Recently, I posted a discussion topic in The Canadian HR Law Group on LinkedIn, which I moderate. It turned out to be one of a few recent topics that generated substantial interest and comment. As a result, I thought I would revisit the issue here, and I hope to hear from all of the First Reference readers.
The question itself is quite simple: Should employers be entitled to require that their employees have a certain look? What I found interesting was that in the responses, issues were raised regarding human rights, health and safety, and basic employee relations. The discussion became a very good example of how one issue can be impacted by a number of laws.

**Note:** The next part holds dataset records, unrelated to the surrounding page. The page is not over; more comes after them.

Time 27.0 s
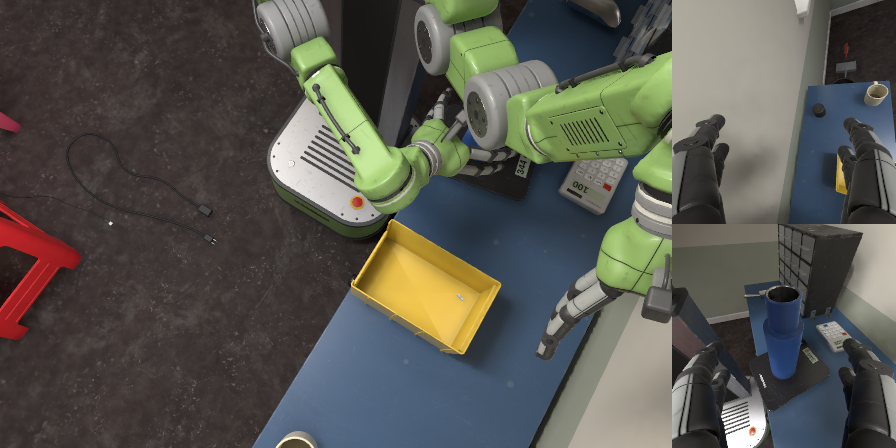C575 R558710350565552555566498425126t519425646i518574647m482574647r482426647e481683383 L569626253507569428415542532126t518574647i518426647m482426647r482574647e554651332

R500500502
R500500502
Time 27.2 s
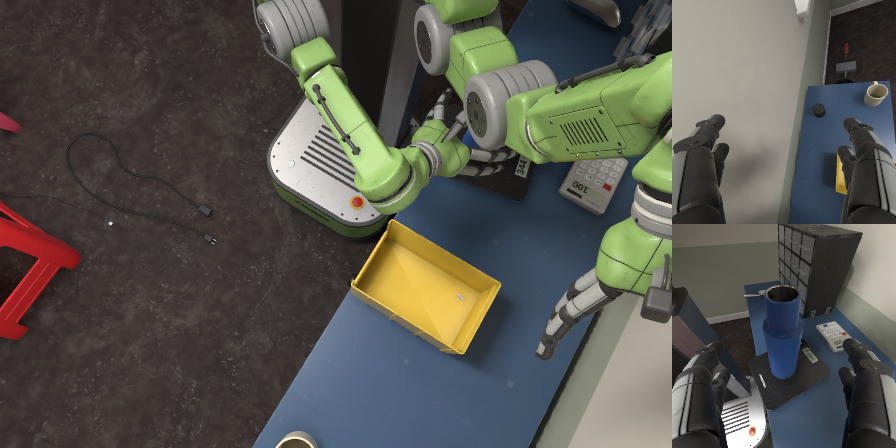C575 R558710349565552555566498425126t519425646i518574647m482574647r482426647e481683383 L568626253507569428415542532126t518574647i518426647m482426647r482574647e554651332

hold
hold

I am also the Director of HR Law for HR Professionals, a course offered by Osgoode Professional Development. We first ran this course in the spring of 2011, and it focussed on a number of pieces of legislation that impact human resources. During and after the course, participants commented that when they had an issued to deal with at work, they often focussed on the most obvious legal issue, but did not always consider other laws that may potentially impact their decision. They found that the course was helpful and in reminding them to consider all potential legal issues when making decisions. The “look” issue is perhaps a good example of that. If the question were asked in the context of a safety concern, those involved may focus on health and safety legislation. However, they may entirely ignore potential human rights issues. Those in human resources, as well as lawyers, must learn to look beyond the narrow focus of a question that is presented to them in order to ensure that all potential issues are considered.

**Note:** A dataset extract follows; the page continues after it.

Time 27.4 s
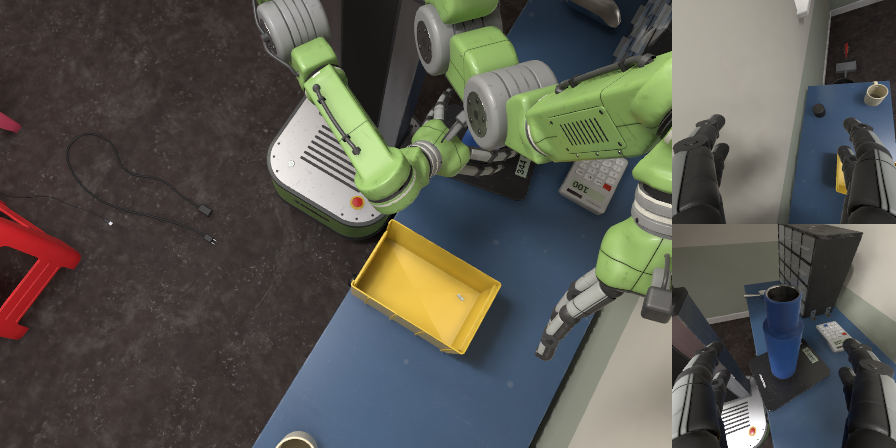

As we all know, there are a number of reasons why employers may regulate what their employees wear while at work. Some of these are clearly safety considerations. Workers on a constructions site should not be wearing Crocs sandals, for example. In other cases, it is simply a matter of appearance. Law firms do not want their staff walking around, and interacting with clients, wearing t-shirts with offensive slogans, ripped jeans or excessively short skirts. These are not safety considerations, but more a matter of image.

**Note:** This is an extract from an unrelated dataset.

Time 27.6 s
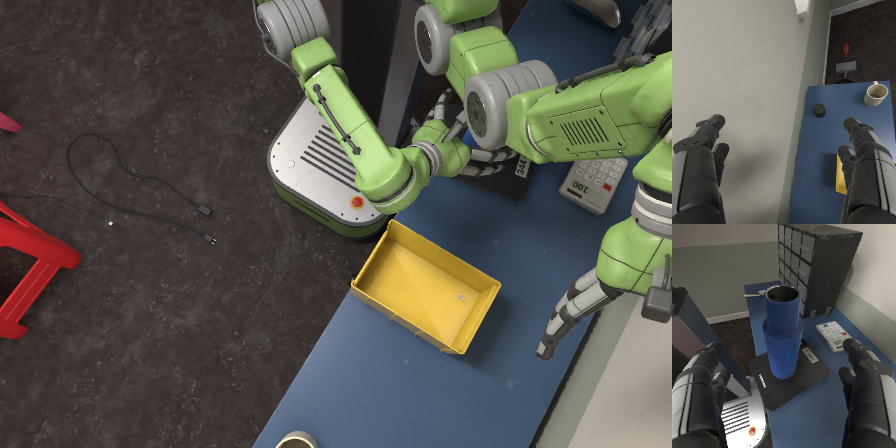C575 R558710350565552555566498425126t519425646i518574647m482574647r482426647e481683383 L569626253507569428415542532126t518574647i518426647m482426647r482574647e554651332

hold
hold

Initially, when I posed this question, I was focussed on the image side of the discussion. I suspect that most will agree that it is appropriate to impose dress codes in order to ensure that staff are “appropriately attired”. However, we may disagree on the definition of “appropriately attired”. Furthermore, human rights considerations can easily come into play. For example, a simple dress code may provide that staff are not to wear hats or head coverings; however, this can impact upon an employee’s religious obligations.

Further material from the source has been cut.